Sharing consumable insights for Marketing and Sales teams

The project’s dashboard provides insights into sales trends, marketing efforts and overall drivers of adoption. The first two slides on the dashboard are built from the aggregated and HCP level datasets. The HCP level datasets were created in parallel to our initial data prep step but were not used in the training of our models. On the third slide, both model regression coefficients can be compared to assess whether certain types of outreach increase sales more in a one or two week period.
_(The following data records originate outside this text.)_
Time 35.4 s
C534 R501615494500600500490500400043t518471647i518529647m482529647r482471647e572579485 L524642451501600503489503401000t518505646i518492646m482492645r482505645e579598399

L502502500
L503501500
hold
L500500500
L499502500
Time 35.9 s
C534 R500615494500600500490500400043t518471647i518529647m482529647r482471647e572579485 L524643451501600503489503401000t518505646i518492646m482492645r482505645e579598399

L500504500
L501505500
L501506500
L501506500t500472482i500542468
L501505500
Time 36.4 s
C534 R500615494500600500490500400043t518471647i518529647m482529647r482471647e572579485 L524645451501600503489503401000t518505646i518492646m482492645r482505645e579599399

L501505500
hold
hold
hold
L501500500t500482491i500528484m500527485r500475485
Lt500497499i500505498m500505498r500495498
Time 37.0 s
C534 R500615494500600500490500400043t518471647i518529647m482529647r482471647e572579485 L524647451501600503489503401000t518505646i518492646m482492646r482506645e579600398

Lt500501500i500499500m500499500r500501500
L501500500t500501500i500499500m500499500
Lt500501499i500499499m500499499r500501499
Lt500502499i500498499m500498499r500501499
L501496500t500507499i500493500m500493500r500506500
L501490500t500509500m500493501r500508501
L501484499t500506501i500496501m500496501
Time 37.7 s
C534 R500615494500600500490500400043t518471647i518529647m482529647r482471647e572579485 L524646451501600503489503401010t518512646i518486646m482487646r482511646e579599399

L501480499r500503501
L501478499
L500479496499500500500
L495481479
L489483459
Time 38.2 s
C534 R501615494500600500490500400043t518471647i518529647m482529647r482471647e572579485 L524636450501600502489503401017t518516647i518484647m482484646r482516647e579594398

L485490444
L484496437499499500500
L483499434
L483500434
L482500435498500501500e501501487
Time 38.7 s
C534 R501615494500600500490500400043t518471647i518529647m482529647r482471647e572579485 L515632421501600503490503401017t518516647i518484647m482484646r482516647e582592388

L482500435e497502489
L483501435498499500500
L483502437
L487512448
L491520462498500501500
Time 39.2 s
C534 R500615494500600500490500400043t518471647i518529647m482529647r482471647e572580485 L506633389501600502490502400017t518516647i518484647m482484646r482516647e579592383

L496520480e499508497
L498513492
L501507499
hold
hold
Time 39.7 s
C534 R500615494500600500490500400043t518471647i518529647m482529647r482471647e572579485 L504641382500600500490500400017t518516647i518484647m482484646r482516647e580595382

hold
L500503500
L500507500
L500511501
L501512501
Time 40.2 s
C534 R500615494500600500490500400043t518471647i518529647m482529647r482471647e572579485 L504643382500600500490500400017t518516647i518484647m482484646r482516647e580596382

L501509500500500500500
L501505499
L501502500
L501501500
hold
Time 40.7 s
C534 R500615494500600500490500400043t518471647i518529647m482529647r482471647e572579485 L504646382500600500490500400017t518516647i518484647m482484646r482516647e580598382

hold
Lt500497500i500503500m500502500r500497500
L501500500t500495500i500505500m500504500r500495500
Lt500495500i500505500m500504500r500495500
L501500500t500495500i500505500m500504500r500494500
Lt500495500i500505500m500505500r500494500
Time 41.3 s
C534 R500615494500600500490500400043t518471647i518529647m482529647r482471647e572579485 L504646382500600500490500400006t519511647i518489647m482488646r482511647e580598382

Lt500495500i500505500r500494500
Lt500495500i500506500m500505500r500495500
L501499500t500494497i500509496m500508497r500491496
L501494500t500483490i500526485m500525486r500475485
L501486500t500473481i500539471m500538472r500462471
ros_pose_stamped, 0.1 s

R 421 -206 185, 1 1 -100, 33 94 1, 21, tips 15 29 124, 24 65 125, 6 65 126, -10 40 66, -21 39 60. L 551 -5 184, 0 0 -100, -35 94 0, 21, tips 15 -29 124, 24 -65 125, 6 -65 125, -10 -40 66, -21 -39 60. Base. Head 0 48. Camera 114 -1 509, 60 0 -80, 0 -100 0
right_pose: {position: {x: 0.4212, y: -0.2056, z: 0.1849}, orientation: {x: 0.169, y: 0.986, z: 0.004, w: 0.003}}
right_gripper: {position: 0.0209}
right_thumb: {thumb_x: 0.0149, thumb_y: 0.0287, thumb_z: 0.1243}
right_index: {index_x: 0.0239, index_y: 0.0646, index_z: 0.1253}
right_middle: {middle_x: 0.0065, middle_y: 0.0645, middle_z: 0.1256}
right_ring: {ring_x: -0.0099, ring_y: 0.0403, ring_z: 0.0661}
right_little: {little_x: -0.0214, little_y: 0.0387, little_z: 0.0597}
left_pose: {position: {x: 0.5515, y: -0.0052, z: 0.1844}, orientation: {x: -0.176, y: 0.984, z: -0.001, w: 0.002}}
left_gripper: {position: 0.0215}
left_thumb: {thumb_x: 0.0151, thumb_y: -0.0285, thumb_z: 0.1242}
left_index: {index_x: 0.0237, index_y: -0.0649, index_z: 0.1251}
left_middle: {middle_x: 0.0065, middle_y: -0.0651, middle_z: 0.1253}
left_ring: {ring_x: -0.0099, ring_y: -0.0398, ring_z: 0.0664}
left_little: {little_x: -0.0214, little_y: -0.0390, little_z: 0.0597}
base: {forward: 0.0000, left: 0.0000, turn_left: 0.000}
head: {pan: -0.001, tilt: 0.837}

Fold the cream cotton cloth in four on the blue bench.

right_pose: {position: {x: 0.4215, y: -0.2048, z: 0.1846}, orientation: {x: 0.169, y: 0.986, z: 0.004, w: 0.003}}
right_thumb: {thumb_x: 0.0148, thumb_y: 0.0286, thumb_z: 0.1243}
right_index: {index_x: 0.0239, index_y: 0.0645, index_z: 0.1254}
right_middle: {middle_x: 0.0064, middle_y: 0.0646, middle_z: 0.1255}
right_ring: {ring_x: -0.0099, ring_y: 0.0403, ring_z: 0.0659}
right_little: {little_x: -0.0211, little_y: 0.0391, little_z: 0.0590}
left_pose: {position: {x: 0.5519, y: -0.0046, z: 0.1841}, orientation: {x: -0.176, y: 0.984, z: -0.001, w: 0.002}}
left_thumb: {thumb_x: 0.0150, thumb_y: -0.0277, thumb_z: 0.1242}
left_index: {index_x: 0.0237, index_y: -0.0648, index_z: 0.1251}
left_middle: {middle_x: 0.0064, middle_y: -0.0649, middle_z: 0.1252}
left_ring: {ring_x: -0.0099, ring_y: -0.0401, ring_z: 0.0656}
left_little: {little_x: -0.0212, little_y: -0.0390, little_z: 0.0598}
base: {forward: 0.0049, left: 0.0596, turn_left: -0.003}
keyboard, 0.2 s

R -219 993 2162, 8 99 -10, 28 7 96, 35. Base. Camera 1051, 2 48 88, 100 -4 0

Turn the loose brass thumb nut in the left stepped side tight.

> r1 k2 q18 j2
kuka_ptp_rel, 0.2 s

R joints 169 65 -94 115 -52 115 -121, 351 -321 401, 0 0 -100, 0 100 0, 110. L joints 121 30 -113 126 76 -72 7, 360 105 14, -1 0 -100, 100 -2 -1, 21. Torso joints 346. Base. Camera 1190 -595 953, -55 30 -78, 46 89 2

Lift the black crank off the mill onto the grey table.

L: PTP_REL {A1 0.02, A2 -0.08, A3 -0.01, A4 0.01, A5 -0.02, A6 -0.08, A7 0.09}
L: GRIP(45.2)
../../../_images/dashboard3.png

In addition to the dashboard, this project is bundled as an Application, which means users can select a new product to analyze. After re-running the Filter and Model aspect of the pipeline, users will have access to the updated dashboard with the relevant charts and model outputs to explore.

Reproducing these processes with minimal effort for other brands and products

The intent of this project is to enable marketing teams to understand how Dataiku DSS can be used to assess the past and future success of their Omnichannel marketing strategies either by starting a new project from scratch or adapting this existing project to one’s specific needs. A deeper technical walkthrough of the project can be found within the wiki to aid in reproducing this project. Roll-out and customization services can be offered on demand.